Queridas personas:
Muchos años atrás, cuando vivía sola, una de las cosas que más me gustaba hacer era salir a pasear y pensar que en ese momento nadie en el mundo sabía dónde estaba. Claro que cualquier persona con acceso a los registros de mi móvil podría haberme ubicado pero, ¿quién iba a querer hacer eso? Esa era la otra cosa que me gustaba imaginar: resultaba razonable suponer que en ese preciso instante nadie estaba pensando en mí. Yo solo era un cuerpo borroso para los transeúntes que se cruzaban conmigo o, aún mejor, absolutamente nadie cuando la calle estaba vacía. Lo más parecido a no existir y al mismo tiempo ser lo único que existe. La única consciencia testigo de los edificios, del cielo, del asfalto, del entramado de sombras bajo los árboles, de la cortina que asoma en un balcón, de un trozo de nube que se deshilacha y no vuelve a ser más.
Eran momentos de sentirme inmensa y libre. Insignificante. Una pompa de jabón brillante y perfecta, a punto de desaparecer.

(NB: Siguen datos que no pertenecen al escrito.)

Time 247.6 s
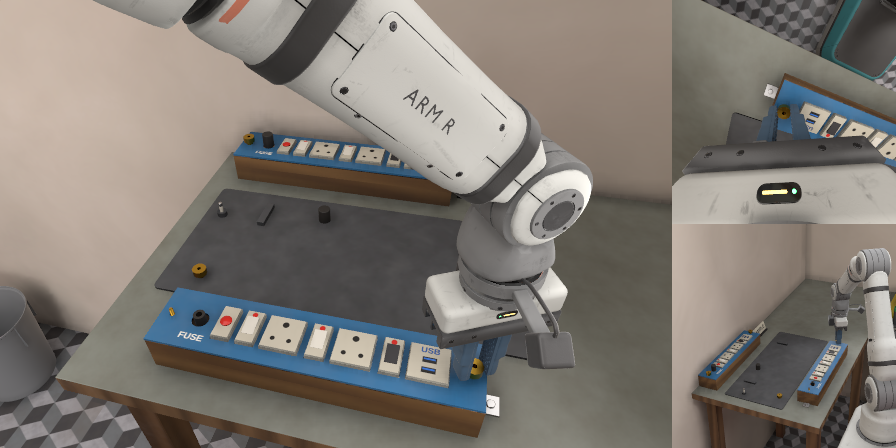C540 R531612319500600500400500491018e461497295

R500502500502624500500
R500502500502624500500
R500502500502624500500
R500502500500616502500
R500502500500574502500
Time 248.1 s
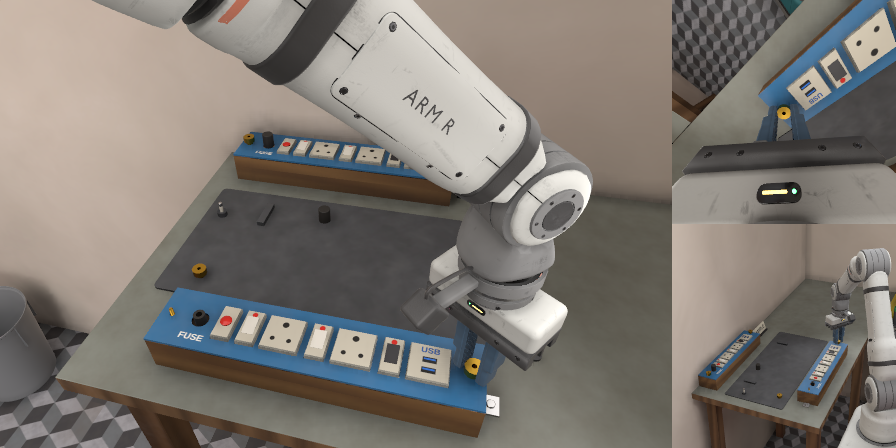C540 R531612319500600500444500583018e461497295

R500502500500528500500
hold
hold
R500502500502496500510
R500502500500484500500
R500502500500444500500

Escribir estas cartas me genera a veces lo contrario a esa sensación. Es un ejercicio de identidad que me pesa en ocasiones, se me indigesta esta primera persona que me ata al mundo. De repente me veo en la tesitura delirante de mandar un correo a quince mil personas para decirles que tengo la gripe. ¿Qué locura es esa? Sin embargo, otras veces encuentro en el texto la oportunidad perfecta para diluirme. No ser nadie salvo una imagen, un puñado de letras y enlaces. Es fácil de entender, pero difícil de explicar: cuando las personas logramos despojarnos de parte de nuestra identidad, podemos convertirnos para otros en un lugar, un paisaje, un refugio. Algo tan sencillo y tan extraordinario como un punto de vista.
Sé que me entendéis, aunque me tropiece una y otra vez con esta primera persona. Hoy hagamos como que no estoy aquí.